Is there a way to execute unsafe code (disable security manager) in Java?

Question

Please don't post an answer saying "you shouldn't do this." I don't plan to use this in production code, but only for some hacking fun.

In answering this question, I wanted to run some arbitrary unsafe Java code for fun. The code in question involves finding just the leaf nodes of a Java TreeMap.

Running the below code results in

Exception in thread "main" java.lang.SecurityException: Prohibited package name: java.util

According to this question, I can use System.setSecurityManager(null) to get around most of these restrictions. But I can't do this because the error pops up as my class is loaded.

I'm already aware that I can do everything I want to using reflection after disabling the security manager. But that would make the code much uglier. How do the core Java developers write their unit tests, for example, if they can't package things in java.util?

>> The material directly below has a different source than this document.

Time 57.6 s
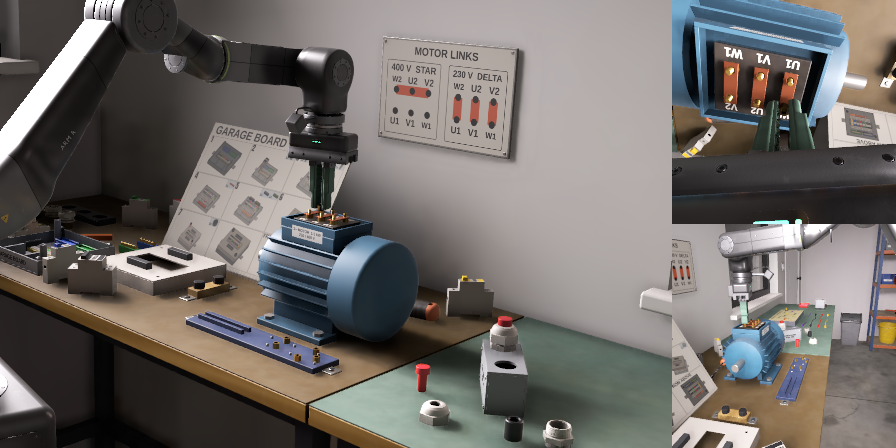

I also tried -Djava.security.manager=... but this causes a JVM initialization error when I set it to null, and I'm not sure what else I can set it to. Any ideas?

package java.util;

import java.util.TreeMap.Entry;

public class TreeMapHax {

    static <K,V> List<Entry<K, V>> getLeafEntries(TreeMap<K, V> map) {      
        Entry<K, V> root = map.getFirstEntry();
        while( root.parent != null ) root = root.parent;

        List<Entry<K,V>> l = new LinkedList<Entry<K,V>>();
        visitInOrderLeaves(root, l);
        return l;
    }

    static <K,V> void visitInOrderLeaves(Entry<K, V> node, List<Entry<K, V>> accum) {       
        if( node.left != null ) visitInOrderLeaves(node.left, accum);       
        if( node.left == null && node.right == null ) accum.add(node);      
        if( node.right != null ) visitInOrderLeaves(node.right, accum);
    }

    public static void main(String[] args) {
        TreeMap<String, Integer> map = new TreeMap<String, Integer>();

        for( int i = 0; i < 10; i++ )
            map.put(Integer.toString(i), i);

        System.out.println(getLeafEntries(map));
    }

}

Answer 1

to simply answer your question, there is no usual way

the classes in java.* are restricted not by security manager, they are restricted by the class loader.

todo what you want, you somehow need to find a way to hack the jvm. or just do as you mentioned, do it with reflection. or just create a copy (source clone) of treemap in your own package.